Une fois nanti de sa commission, le chef du bureau des succès, l’empereur des Romains, recrute aisément son armée parmi les garçons coiffeurs, les commis voyageurs, les conducteurs de cabriolet à pied [1], les pauvres étudiants, les choristes aspirants au surnumérariat, etc., etc., qui ont la passion du théâtre. Il choisit pour eux un lieu de rendez-vous, qui, d’ordinaire, est un café borgne ou un estaminet voisin du centre de leurs opérations. Là, il les compte, leur donne ses instructions et des billets de parterre ou de troisième galerie, que ces malheureux payent trente ou quarante sous, ou moins, selon le degré de l’échelle théâtrale qu’occupe leur établissement. Les lieutenants seuls ont toujours des billets gratuits. Aux grands jours, ils sont payés par le chef. Il arrive même, s’il s’agit de faire mousser à fond un ouvrage nouveau qui a coûté à la direction du théâtre beaucoup d’argent, que le chef, non-seulement ne trouve plus assez de Romains payants, mais qu’il manque de soldats dévoués prêts à livrer bataille pour l’amour de l’art. Il est alors obligé de payer le complément de sa troupe et de donner à chaque homme jusqu’à trois francs et un verre d’eau-de-vie.

Mais, dans ce cas, l’empereur, de son côté, ne reçoit pas uniquement des billets de parterre ; ce sont des billets de banque qui tombent dans sa poche, et en nombre à peine croyable.

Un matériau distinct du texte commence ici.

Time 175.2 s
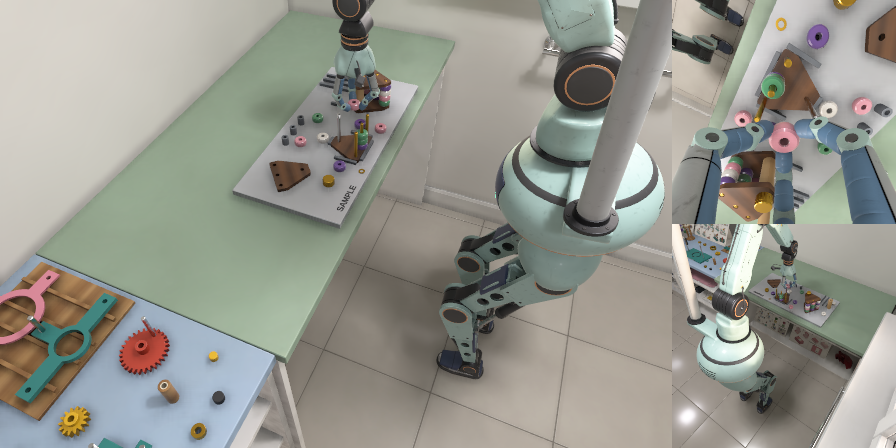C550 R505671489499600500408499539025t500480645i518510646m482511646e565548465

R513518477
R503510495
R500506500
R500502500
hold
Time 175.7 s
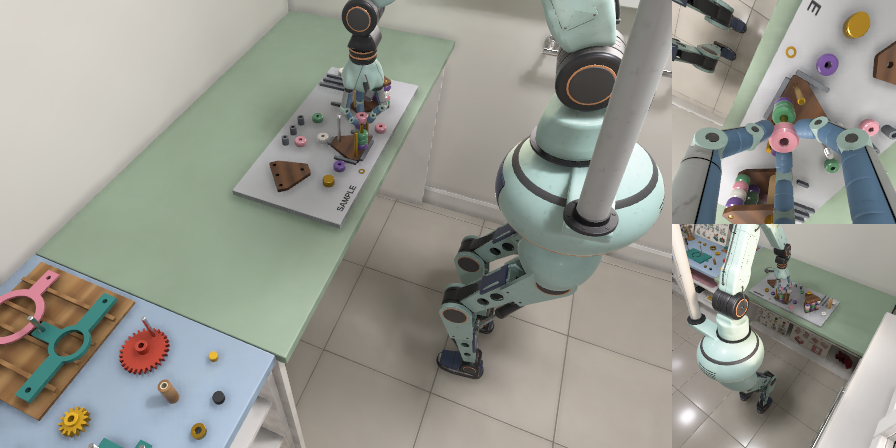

Un des artistes qui figurent dans la pièce nouvelle, veut se faire soutenir d’une façon exceptionnelle ; il propose quelques billets à l’empereur. Celui-ci prend son air le plus

  1. Quand un conducteur de cabriolet a encouru le mécontentement de M. le préfet de police, celui-ci lui interdit pendant deux ou trois semaines de faire son métier de cocher, auquel cas, le malheureux qui ne gagne rien, ne va certes pas en voiture. Il est à pied. Il entre alors souvent dans l’infanterie romaine.